Photo by Grzegorz Walczak on Unsplash

Earlier today, researchers at cybersecurity firm Deep Instinct revealed the existence of a previously unknown Window’s malware with a level of complexity and sophistication “never seen in the wild before.” Named after one of the researcher’s dogs, “MyloBot” is a truly diabolical combination of a botnet (which create swarms of infected “zombie” computers used in DDoS attacks) and a generalized malware-delivery platform. MyloBot presents a major threat to all users of Windows PCs, and should be a serious concern for all users of desktop cryptocurrency wallets.
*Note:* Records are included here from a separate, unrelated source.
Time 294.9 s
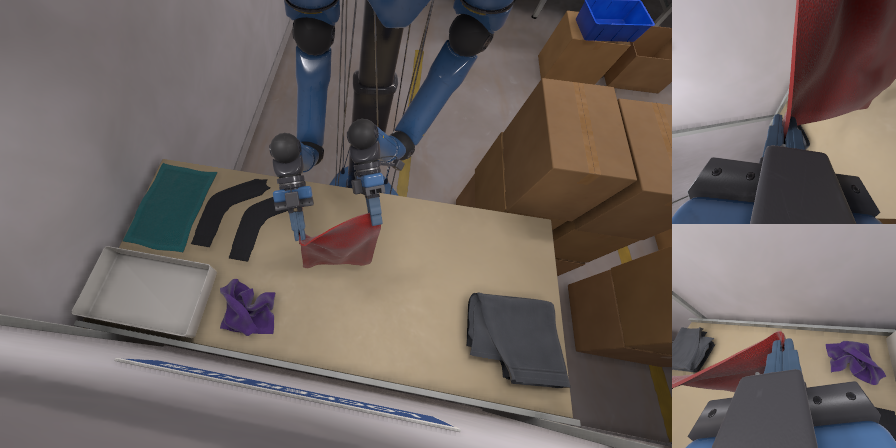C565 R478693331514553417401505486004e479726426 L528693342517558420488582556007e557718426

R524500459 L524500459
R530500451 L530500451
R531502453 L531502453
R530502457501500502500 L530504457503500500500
The researchers claim that MyloBot can “theoretically perform anything” on an infected machine, from relatively mundane malware activity like coordinating DDoS attacks and stealing user data to the installation of ransomware. But that’s just the tip of the iceberg.

One of the very first things MyloBot does upon execution is shut down Windows Defender and Windows Update processes, allowing the attacker to “take complete control of the user’s system” and opening a “gate for additional payloads.” The malware is also capable of “Reflective EXE” attacks, allowing MyloBot to run a range of malicious files directly from RAM, leaving no trace behind on the computer’s hard disks. The program is even capable of detecting and deleting other malware infections, covering its own tracks in the process. And if all that wasn’t bad enough, MyloBot is designed with a “delaying mechanism” that waits 14 days before it attempts to contact its command and control servers.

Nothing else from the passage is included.